Judging by those speaking at the conference, insuretech entrepreneurs are more excited about transforming the customer experience by making buying insurance and settling claims easier, faster and more transparent than they are excited about transforming insurance products (although a few including TROV and Slice have engineered new coverages).
For the coming year, Honig predicts that capital will continue to flow to insurance startups and that some of the insuretech winners will begin to expand across country borders. He also thinks risk bearing ventures will go beyond peer-to-peer arrangements and parametrics, where third-party data is used to trigger claims, removing the costs and delays of adjusting, will catch on.
He said “entrepreneurs overestimate the amount of change coming while insurance executives underestimate the amount of change coming.” But, he stressed, change is coming.
Interest Cycle
Wong of CB Insights agreed that the investor interest in insurance is likely to continue at least for awhile. Funding did slow a bit in the second quarter from the record set in the first but that was true in other sectors as well.
Wong is impressed that the number of investors is going up along with the dollars. In 2012, there were 55 insuretech investors; thus far in 2016 there have been more than 140.
“Interest in capital in the insurance space is abundant,” Wong said.
Small commercial lines, as well as homeowners and renters insurance lines, are attracting the most interest.
Half of the insuretech startups are just getting started, with insurers more willing than other investors to take a chance on those in seed stage.
Wong suggested a trend to watch is the sideways movement of fintech firms like SoFI, Nerdwallet and CreditKarma into the insurance space.
He said some wonder if the slowdown in the second quarter signals an end to the tech cycle and means investors are looking for the next wave.
But insuretch is young. None have yet succeeded to the point of an initial public offering (IPO) or being acquired. “This is the early innings of insuretech,” Wong said.
Even if none make it big, they will still bring change to the industry, he added.
Attendees
Some of the startups in attendance at the conference were CoverHound, Lemonade, Embroker, Friendsurance, TROV, Insurify, The Zebra, Driveway, WeGoLook, CNinsure, ClaimBot, Insureon, Bunker and PolicyGenius. The conference included opportunities for startups to meet with investors.

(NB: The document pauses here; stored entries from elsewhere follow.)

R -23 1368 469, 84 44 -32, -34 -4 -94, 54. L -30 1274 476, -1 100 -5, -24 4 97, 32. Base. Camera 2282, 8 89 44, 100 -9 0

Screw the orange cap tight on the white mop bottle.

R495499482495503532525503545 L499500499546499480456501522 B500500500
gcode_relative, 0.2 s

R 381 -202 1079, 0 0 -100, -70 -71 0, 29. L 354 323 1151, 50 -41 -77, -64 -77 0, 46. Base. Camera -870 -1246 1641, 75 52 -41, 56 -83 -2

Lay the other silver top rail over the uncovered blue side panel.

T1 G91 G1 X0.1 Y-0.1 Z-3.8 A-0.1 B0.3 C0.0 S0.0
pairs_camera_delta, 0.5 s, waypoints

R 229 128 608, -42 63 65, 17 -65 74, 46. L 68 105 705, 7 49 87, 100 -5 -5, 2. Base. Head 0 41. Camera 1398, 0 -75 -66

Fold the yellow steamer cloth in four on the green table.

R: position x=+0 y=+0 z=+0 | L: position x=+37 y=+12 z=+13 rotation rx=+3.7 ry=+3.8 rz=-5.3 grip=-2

A few entrepreneurial ventures including CoverHound, Slice, Bunker and Denim used the occasion to announce beta launches of new products.

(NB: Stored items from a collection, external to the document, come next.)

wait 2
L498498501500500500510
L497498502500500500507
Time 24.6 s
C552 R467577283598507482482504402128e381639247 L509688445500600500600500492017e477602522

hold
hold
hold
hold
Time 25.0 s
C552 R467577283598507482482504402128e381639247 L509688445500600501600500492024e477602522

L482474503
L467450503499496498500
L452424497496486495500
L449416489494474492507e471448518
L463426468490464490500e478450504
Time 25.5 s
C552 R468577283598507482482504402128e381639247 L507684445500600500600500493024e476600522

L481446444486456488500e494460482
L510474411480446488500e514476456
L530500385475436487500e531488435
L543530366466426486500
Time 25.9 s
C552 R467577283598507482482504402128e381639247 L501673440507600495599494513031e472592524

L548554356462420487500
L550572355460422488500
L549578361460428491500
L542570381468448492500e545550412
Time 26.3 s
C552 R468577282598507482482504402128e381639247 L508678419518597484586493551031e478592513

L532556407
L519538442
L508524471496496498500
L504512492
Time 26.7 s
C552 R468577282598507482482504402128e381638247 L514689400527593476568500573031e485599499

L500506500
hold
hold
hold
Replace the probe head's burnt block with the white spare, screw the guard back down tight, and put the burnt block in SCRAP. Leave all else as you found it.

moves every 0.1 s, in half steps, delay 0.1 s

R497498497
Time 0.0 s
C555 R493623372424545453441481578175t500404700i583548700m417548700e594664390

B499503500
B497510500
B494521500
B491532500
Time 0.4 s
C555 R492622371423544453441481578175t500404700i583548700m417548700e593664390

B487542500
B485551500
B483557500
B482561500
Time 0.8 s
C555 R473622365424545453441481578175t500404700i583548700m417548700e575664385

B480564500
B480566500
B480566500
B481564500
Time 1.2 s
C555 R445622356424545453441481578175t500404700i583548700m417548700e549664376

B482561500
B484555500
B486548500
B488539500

Investors in attendance included venture capitalists, insurers and accelerators. QED Investors, F-Prime Capital, Anthemis Group, Index Ventures, IA Capital, Oak HC/FT, Lightbank, Thayer Street Partners, Balderton Capital, and Canaan and Partners were among the VCs.

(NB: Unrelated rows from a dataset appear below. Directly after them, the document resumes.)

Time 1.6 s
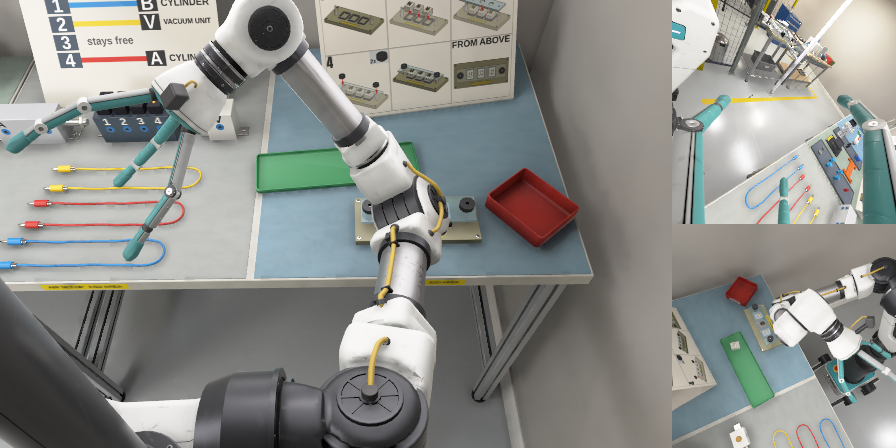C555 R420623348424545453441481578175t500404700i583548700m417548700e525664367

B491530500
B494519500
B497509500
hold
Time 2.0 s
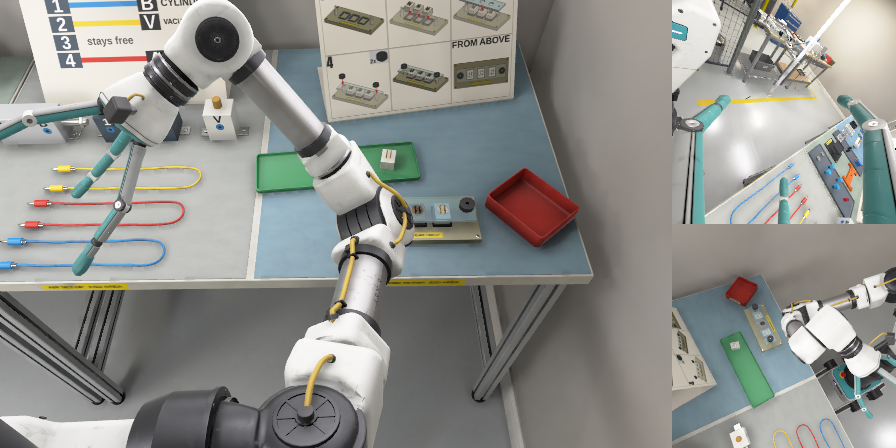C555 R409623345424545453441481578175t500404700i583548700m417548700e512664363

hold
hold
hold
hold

Insurer-affiliated strategic funds attending included Allianz Group, AXA Strategic Ventures, Liberty Mutual Strategic Ventures, American Family Ventures, State Auto Labs, and the Global Insurance Accelerator out of Iowa.
Insurers with a presence as panelists or exhibitors included Axa, Allianz, Chubb, Munich Re, Hiscox, Markel, MetLife, Hamilton, Zhing An, Aviva, AmTrust, Erie, CRC Insurance, QBE, Mass Mutual, Mutual of Omaha, XL, Generali and Farmers.